@LightBurn, I’m hoping you can help me.
I received my lightburn camera today, but am having a hard time getting it calibrated/aligned. I ran the lens alignment two full cycles, then did the camera calibration, but in the calibration step, my preview still looks a bit fish-eyed (I have the 160-degree camera on an Ortur Lasermaster 2 if that matters)
I tried to test it, and when I did the “capture overlay” then jogged the laser to the center target, it’s landing about 2 inches below where it should.
Any ideas where I’m going wrong while setting this up? I’m happy to send any pictures you need!
The preview is always just a raw feed, so the fisheye there is normal. The edit window backdrop is the one that gets un-warped, and that looks like it’s working as intended, and it’s just scaled incorrectly.
When you ran the alignment markers, did you enter a scale value that was larger than the default? A common mistake is pressing ‘Enter’ or ‘Esc’ (I can’t remember which) in the alignment marker window which will cancel it, and then if you go back through but forget to set the same scale value the second time, it resets back to 100%, and that would make the end result much smaller, like you see here. It could also offset the center, because your camera view is at a angle.
Thank you @LightBurn for helping me troubleshoot this. I went back to the alignment tool and put in the scale of 190, which is what I engraved my 4 markers at. I re-ran the alignment at that scale. But when I tested after, I’m still ending up about an inch and a half below the target, just like yesterday. I must be missing a step.
When I look, my camera is at a bit on an angle, because it was picking up so much behind it. Should I make sure it’s dead straight over my bed? Could that be the problem?

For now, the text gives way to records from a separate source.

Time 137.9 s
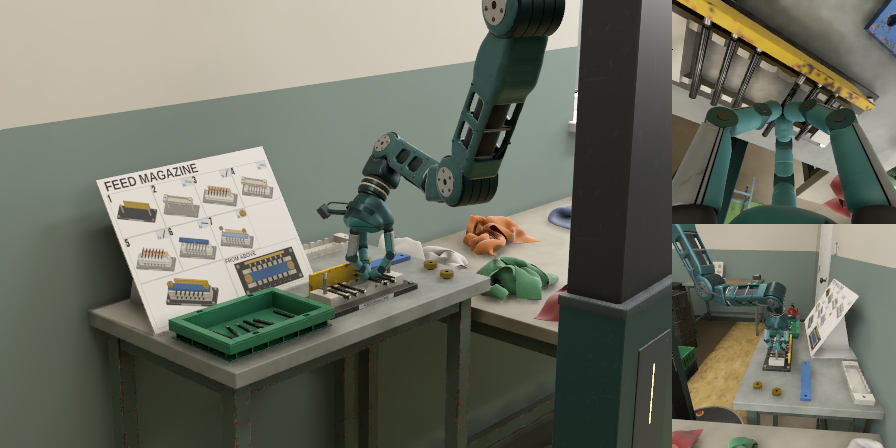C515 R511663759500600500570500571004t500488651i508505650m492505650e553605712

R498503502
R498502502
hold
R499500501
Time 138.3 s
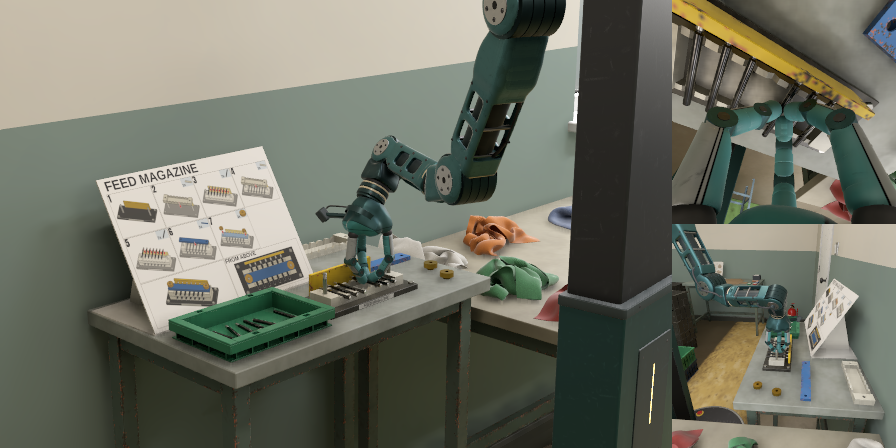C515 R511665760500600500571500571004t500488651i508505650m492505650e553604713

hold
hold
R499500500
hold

Update: I adjusted the camera so it’s straight up and down. Then re-aligned and calibrated. Now I’m still an inch and a half down, but also about 2 inches to the right. I’m going to take a break. I’m getting frustrated
Ok @LightBurn, I must be a glutton for punishment I took a few hours off, and am back down here. I’ve re-aligned and re-calibrated at least 9 times. Every single time when I do the test to see if the laser will land on a target, it’s always off by a couple of inches. Sometimes it’s the y axis, sometimes it’s x-axis, sometimes it’s both. I can’t find any rhyme or reason.

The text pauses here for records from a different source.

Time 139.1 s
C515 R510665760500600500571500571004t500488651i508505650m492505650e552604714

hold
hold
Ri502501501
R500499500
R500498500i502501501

I tried different scales, thinking maybe I THOUGHT it engraved the targets at 190, but could have been remembering wrong. So I tried 195, 180, 185, 190 again a few times. I really don’t know what else to do. Any help is appreciated!
You only have to do the lens curvature part once - it really doesn’t have much to do with the alignment, so no need to do that part again. I’m assuming the camera is hard mounted to the frame of the laser, or at least the laser cannot move relative to the camera, is that right?
@LightBurn…I’m watching youtube videos now and something dawned on me. Is it possible that my machine moved from when I initially engraved the targets and that is causing my calibration to be off? Should I be engraving a fresh set of targets everytime to be sure the placement doesn’t move at all?
Yes - if the markers are not exactly where the machine put them, it will mess up the alignment.
You can fake the markers by drawing a 180mm square and centering it, then scaling it by whatever you scaled your alignment targets at, and just drawing the square. The four corners of that square would be in the same spots as the alignment markers, so you can just tag those instead.
@LightBurn It worked!!! It was the alignment grid had moved, I made a new one and I was able to successfully engrave a super quick pen. It looks perfect. Thank you so much for your patience with me!